Barely 24 hours after Culp turned CEO, S&P World Scores downgraded the credit score rankings of GE (GE) and GE Capital. Moody’s and Fitch warned they may do the identical.
All three rankings companies cited GE’s elevated leverage and shrinking money flows — an alarming pattern exacerbated by critical issues at GE’s energy division. GE stated on Monday that plunging revenue at GE Energy will trigger the father or mother firm to overlook targets in 2018.
Through the years, GE has piled on tons of debt brought on by poorly-timed offers, an enormous pension deficit and misguided share buybacks.

Underscoring the dimensions of the issue, Moody’s stated that GE’s “very elevated leverage” may lead it to downgrade the corporate’s ranking by a number of notches. Scores downgrades could make it dearer for firms to borrow cash.

The excellent news is that S&P up to date its outlook on GE to “stable” as a result of the agency expects leverage and money movement will enhance within the coming years.

Nonetheless, GE’s debt issues could drive the corporate to reexamine its $4.2 billion dividend. GE lower the dividend final 12 months for simply the second time because the Nice Melancholy.

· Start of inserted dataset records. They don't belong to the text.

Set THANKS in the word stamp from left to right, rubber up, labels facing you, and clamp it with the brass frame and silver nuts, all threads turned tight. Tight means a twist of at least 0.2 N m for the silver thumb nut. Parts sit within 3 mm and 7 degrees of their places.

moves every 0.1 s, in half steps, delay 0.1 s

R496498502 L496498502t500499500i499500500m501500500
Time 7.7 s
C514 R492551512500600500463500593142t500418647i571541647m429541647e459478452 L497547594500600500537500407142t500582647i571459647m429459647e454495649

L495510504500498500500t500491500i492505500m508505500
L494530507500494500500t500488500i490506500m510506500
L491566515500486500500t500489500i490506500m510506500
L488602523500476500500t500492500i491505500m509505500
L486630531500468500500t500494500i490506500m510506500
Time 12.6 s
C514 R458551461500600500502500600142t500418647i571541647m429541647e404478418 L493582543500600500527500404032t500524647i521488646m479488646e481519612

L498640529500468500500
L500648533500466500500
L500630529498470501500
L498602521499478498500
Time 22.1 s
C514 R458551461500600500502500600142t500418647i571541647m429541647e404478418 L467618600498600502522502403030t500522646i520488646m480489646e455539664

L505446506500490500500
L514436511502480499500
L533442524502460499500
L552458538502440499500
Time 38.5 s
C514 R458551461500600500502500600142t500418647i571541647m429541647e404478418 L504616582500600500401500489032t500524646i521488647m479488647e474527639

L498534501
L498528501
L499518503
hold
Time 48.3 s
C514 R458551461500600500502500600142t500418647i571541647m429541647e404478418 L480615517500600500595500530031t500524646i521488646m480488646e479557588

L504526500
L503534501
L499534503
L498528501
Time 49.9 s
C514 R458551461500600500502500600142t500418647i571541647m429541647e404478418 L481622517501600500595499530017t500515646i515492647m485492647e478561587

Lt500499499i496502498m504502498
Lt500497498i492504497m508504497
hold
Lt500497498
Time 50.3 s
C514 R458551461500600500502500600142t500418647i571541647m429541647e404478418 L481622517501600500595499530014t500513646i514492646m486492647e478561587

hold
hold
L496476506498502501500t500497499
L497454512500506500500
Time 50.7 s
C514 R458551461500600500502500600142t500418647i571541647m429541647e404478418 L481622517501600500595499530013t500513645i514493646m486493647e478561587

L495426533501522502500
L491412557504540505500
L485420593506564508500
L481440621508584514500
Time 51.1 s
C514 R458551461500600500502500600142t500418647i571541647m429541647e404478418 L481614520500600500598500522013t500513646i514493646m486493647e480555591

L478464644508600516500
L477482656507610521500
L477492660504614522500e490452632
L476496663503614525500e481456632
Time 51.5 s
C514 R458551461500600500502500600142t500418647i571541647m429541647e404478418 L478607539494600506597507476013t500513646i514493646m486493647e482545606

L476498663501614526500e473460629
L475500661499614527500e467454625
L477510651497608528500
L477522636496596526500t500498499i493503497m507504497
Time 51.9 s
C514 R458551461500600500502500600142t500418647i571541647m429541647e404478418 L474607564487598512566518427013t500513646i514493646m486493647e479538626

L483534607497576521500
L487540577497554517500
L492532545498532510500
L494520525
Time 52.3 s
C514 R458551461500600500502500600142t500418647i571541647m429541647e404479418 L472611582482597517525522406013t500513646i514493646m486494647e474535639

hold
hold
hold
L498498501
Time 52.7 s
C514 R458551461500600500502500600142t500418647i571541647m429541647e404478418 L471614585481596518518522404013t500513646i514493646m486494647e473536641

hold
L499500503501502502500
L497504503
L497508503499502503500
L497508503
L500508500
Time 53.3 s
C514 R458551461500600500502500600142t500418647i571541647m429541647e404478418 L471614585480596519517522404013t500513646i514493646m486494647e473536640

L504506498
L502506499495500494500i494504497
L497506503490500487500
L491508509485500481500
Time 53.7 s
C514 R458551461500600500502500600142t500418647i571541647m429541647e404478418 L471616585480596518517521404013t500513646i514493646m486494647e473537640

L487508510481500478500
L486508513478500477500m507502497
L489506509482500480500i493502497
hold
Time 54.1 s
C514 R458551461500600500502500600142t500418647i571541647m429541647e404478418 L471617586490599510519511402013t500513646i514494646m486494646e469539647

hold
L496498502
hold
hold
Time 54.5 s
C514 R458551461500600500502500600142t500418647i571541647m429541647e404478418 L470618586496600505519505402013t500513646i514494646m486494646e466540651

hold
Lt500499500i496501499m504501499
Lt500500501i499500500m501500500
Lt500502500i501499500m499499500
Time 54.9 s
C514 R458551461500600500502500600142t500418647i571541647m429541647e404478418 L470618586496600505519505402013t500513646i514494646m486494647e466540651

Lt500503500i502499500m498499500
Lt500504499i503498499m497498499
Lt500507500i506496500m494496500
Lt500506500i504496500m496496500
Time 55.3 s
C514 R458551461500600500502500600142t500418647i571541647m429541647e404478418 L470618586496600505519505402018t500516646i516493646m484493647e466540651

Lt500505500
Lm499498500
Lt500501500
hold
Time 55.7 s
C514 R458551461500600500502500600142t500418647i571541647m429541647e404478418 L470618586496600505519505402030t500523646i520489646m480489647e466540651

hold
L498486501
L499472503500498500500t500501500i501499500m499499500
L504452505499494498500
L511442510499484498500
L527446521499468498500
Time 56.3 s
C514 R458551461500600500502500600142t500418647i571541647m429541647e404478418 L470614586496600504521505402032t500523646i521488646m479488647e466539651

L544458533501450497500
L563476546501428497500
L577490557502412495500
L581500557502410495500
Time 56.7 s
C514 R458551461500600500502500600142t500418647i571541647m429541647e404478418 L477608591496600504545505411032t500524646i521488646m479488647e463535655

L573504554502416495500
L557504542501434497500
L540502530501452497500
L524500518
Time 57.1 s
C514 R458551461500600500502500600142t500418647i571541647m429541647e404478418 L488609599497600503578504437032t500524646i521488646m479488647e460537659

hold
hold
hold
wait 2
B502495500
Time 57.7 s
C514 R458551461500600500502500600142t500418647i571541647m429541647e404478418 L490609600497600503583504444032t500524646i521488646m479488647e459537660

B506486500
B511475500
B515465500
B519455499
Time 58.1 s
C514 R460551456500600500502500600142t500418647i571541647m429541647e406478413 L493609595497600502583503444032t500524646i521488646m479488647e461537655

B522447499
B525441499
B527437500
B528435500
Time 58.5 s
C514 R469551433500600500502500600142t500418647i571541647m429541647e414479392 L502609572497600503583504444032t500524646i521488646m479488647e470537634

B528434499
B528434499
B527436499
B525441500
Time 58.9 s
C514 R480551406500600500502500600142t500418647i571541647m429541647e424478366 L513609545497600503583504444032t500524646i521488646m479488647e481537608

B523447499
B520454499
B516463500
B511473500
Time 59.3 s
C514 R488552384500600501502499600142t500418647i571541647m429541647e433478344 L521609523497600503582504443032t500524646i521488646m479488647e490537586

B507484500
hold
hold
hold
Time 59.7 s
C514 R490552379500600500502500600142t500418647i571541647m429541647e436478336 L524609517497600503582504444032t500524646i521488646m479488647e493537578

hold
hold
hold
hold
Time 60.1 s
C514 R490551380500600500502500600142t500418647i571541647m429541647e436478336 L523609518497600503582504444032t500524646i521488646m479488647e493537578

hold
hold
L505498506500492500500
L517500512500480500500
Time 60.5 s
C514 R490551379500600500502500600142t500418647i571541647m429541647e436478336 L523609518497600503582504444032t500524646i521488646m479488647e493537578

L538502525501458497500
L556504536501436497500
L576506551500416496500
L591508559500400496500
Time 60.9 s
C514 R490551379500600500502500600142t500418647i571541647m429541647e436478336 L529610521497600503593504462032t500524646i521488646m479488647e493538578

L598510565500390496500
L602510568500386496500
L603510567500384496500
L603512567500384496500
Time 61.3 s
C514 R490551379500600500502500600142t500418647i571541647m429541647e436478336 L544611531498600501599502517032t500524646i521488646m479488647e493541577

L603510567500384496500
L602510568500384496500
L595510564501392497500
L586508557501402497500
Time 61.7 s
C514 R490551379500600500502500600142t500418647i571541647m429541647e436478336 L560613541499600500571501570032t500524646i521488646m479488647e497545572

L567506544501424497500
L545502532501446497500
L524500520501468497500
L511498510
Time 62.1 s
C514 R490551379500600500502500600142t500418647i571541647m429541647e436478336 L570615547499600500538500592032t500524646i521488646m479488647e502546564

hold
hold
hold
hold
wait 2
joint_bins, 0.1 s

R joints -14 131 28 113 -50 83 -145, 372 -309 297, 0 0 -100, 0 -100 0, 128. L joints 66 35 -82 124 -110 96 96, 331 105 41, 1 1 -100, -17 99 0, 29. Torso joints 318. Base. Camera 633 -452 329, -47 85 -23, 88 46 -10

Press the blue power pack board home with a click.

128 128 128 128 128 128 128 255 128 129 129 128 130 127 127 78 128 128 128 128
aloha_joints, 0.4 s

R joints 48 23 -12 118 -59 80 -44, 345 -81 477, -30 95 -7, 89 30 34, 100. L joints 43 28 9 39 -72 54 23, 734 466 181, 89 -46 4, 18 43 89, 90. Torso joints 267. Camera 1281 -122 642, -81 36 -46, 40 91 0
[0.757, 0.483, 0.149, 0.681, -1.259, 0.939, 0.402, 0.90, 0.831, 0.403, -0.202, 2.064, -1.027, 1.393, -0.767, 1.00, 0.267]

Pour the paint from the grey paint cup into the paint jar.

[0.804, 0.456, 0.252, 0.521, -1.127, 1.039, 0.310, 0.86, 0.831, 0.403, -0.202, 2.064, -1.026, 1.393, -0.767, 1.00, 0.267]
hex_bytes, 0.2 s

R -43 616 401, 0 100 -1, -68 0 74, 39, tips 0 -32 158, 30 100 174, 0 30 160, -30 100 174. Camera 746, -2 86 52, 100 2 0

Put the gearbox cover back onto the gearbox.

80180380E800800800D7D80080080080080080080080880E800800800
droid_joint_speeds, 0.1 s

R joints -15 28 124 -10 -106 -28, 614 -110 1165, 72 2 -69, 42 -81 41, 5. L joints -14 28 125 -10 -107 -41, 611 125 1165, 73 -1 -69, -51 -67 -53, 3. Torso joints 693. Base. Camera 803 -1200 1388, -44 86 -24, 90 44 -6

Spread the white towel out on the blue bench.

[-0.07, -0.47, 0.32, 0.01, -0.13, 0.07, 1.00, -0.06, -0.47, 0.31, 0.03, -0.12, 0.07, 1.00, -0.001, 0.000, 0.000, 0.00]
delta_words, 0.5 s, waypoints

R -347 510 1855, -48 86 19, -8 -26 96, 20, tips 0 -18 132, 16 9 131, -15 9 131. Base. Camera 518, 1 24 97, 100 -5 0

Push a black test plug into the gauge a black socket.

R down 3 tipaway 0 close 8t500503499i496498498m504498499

However GE’s funds have deteriorated additional. S&P listed the dividend as certainly one of a number of levers Culp might pull to scale back debt.

In an announcement, GE stated it has a “sound liquidity position” that features money and working credit score strains.

Repeating feedback made by Culp on Monday, GE stated it stays “committed to strengthening the balance sheet including deleveraging.”

Now that he is in cost, Culp might want to determine if he desires to go ahead with former CEO John Flannery’s plans to break-up GE. Flannery’s turnaround plan included exiting varied companies, together with oil and fuel, well being care and the century-old railroad division. Proceeds from the gross sales would then be used in the direction of paying down debt.
However shrinking GE additionally makes the corporate extra depending on the remainder of its portfolio — with GE Energy being the largest remaining enterprise. Which means slumping energy revenue offers GE much less firepower to pay down debt.